The 1979 Florida workers’ compensation statute includes wage-loss benefits which represented the wage-loss approach, and impairment benefits which were designed to compensate for the consequences of a workplace injury other than loss of earnings (Berkowitz and Burton 1987, chapter 9.)

Benefits for permanent total disability in US and Canadian jurisdictions are summarized in US Chamber of Commerce (2007, chart VI).

Death benefits in US and Canadian jurisdictions are summarized in US Chamber of Commerce (2007, chart VIII).

Berkowitz and Burton (1987, p. 372) conducted a wage loss study of workers injured in 1968 whose wages and benefits were tracked through 1973: the replace-ment rates were 75 per cent in Wisconsin, 59 per cent in Florida and 46 per cent in California. Because they used a more lenient test of adequacy that benefits should replace at least 50 per cent of lost wage, they concluded that for these three states as of 1968 the benefits were generally adequate. They indicated: ‘A more lenient test for adequacy, which may be particularly appropriate for 1968–1973, a period when wages probably grew more rapidly than was expected as of 1968, is that at least 50 per cent of earnings losses calculated on the basis of potential earnings should be replaced by benefits’.

Musgrave (1959, p. 20) provides an example: ‘A proper definition of income is important, not only to establish equity in a vertical sense – that is, to plan taxes and transfers so as to adjust relative positions; it is important also to establish equity in a horizontal sense – that is, to give equal treatment to people in equal positions’.

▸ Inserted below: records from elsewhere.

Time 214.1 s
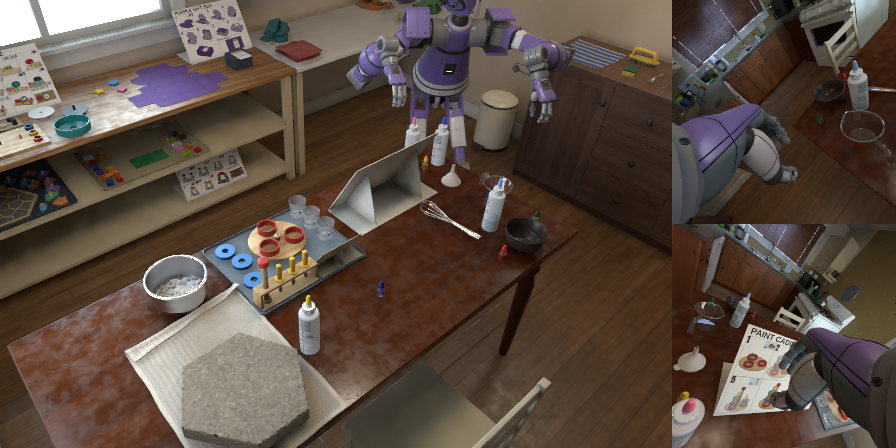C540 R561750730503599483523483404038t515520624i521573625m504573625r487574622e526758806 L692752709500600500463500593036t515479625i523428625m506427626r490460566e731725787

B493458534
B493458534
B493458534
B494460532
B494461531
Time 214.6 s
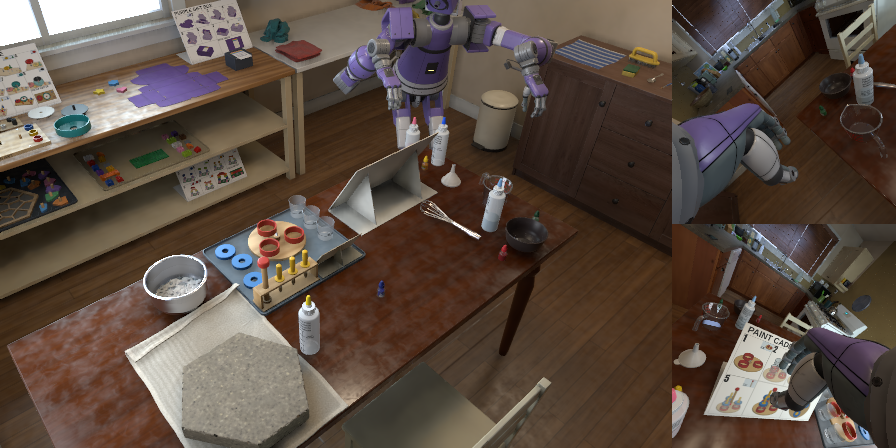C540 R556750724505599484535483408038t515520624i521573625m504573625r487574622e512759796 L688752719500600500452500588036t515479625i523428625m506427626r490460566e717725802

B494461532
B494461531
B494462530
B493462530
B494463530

The National Commission’s glossary contained this entry (1972, p. 137): ‘equitable: delivering benefits and services as judged by the program’s consistency in providing equal benefits and services to workers in identical circumstances and its rationality in providing benefits and services in proportion to the impairment or disability for those with different degrees of loss’.

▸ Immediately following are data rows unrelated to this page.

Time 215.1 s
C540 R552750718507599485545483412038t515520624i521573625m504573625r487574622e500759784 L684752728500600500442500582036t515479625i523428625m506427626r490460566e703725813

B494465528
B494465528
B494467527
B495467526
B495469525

Sinclair and Burton (1995) examined the relationship between the permanent impairment (PI) ratings from the AMA Guides to the Evaluation of Permanent Impairment, third edition (Engelberg 1988) (AMA Guides) for 78 conditions and the quality-of-life ratings assigned to those conditions by a large sample of injured Ontario workers (as well as a smaller group of Ontario residents who were not injured). The results indicated that the AMA Guides lack both vertical equity and inter-injury horizontal equity tests for ratings used as proxies for non-work disability.

Rehabilitation benefits in US and Canadian jurisdictions are summarized in US Chamber of Commerce (2007, chart X).

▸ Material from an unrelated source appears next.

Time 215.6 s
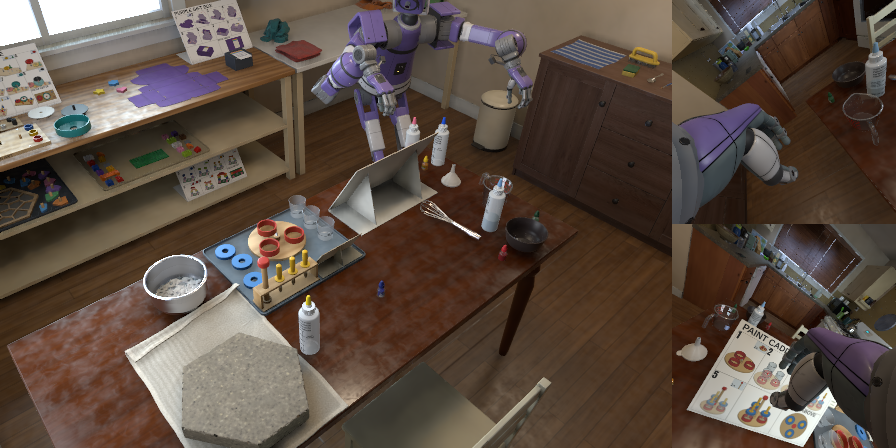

As described by Neumark et al. (2007), the 2004 California law allows employers to establish networks composed of occupational and non-occupational physicians and to control which physicians are in the network. The employee can only select a physician out of the network who was previously the worker’s primary provider under an employer-provided group health plan.

An inappropriate meaning of delivery system efficiency, which they termed ‘myopic efficiency’, is only concerned with reducing administrative costs without concern for the quality of the program (Berkowitz and Burton 1987, pp. 27–8).

Roberts (2003) is one of the few studies of the relationship between the activities of state workers’ compensation agencies and program outcomes. She found, for example, that the greater the level of state approval required during the claims process, the better the benefit levels for workers.

Wickizer et al. (2004, p. 337) found that workers who were less satisfied with the handling of their claims were more than three times as likely to retain an attorney or to file an appeal.

In both the US and Canada, some self-insurers handle the administrative functions, such as paying claims, while others hire a third party administrator (TPA) to perform these functions. In most provinces there is also self-insurance without self-administration where the employer is financially responsible for all of its own claims but the workers’ compensation agency administers the claims.